Despite Rest Regulations, Truckers Are Still Falling Asleep
Although regulations are in place to make sure they get adequate rest and technology is getting developed and implemented to help ensure compliance, fatigued truckers are still falling asleep at the wheel in Nevada, posing a serious crash risk. Due to drowsiness or falling asleep behind the wheel, truck operators may not notice dangerous situations or road hazards in time to avoid them, or they may lose control of their vehicles.
What are the Rest Regulations for Truckers?
The Federal Motor Carrier Safety Administration has implemented hours-of-service regulations for commercial motor vehicle operators that are meant to keep fatigued truckers off the roads and increase public safety. These regulations dictate when and for how long truck operators can work. Truckers are permitted a 14-hour driving window during which they are permitted to drive for a maximum of 11 hours, provided they were previously off duty for 10 consecutive hours or more. If truck operators have driven for more than eight consecutive hours since their last off-duty period, they have to take a break of at least 30 minutes. Depending on whether they operate on a seven-day or eight-day schedule, truck operators are not permitted to work more than 60 hours or 70 hours respectively in those given periods.

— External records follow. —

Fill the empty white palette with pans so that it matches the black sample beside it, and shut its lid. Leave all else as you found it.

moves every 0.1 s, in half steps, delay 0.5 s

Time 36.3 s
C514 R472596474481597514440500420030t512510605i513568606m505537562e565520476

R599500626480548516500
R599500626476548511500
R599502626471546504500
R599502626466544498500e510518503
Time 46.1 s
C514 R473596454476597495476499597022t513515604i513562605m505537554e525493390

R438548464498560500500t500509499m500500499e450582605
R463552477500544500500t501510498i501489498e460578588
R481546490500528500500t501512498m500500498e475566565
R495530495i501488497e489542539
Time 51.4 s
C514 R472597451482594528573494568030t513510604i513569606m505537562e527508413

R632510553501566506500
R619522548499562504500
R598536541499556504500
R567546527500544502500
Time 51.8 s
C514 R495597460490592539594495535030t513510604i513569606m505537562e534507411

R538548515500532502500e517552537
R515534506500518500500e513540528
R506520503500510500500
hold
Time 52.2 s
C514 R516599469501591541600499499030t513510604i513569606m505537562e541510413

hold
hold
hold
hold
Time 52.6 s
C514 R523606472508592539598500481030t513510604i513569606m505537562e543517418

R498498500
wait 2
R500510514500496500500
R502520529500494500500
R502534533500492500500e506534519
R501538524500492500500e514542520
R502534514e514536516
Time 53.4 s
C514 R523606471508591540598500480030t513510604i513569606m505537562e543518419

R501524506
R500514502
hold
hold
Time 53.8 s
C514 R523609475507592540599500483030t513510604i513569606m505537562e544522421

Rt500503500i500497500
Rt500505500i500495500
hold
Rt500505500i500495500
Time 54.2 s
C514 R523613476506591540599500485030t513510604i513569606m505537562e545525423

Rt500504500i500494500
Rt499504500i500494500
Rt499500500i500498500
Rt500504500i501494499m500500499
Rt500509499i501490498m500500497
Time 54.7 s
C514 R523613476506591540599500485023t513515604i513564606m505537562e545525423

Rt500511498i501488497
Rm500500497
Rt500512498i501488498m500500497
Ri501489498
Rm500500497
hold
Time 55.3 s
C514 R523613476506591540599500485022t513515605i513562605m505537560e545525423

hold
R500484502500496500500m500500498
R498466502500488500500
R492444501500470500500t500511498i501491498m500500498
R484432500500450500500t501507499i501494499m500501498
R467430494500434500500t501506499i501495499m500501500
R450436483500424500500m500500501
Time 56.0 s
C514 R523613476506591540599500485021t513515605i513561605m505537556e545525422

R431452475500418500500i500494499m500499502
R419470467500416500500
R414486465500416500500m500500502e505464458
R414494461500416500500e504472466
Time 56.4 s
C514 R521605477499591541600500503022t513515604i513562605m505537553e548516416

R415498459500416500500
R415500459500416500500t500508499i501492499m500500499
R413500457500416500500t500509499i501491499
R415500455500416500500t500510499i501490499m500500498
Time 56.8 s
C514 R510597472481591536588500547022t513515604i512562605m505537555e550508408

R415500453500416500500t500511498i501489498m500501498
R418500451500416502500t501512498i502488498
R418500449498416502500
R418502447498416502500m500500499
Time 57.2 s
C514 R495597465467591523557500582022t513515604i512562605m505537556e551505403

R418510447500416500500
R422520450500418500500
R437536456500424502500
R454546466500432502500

What Causes Truck Driver Fatigue?
While lack of sleep is a common factor in truck driver fatigue, it is not the only factor that contributes to drowsiness among CMV operators. Working long hours and engaging in tiresome labor play a role in trucker fatigue. Truck operators may also be drowsy when they get behind the wheel as a result of participating in recreational activities during their time off. Having certain undiagnosed health conditions or sleep disorders, such as sleep apnea, or taking certain medications may also cause trucker drowsiness.
What are the Dangers of Drowsy Driving?
The effects of drowsiness can be particularly hazardous for truck operators and may contribute to increased crash risk. While the danger of falling asleep behind the wheel is obvious, the potential hazards of driving while drowsy are less apparent. According to the Centers for Disease Control and Prevention, drowsiness may delay motorists’ reaction time, impair their decision-making, and affects their ability to focus on the road. Due to these and other effects experienced due to drowsiness, truckers may not brake, steer, or take other corrective actions in time to avoid potentially serious collisions.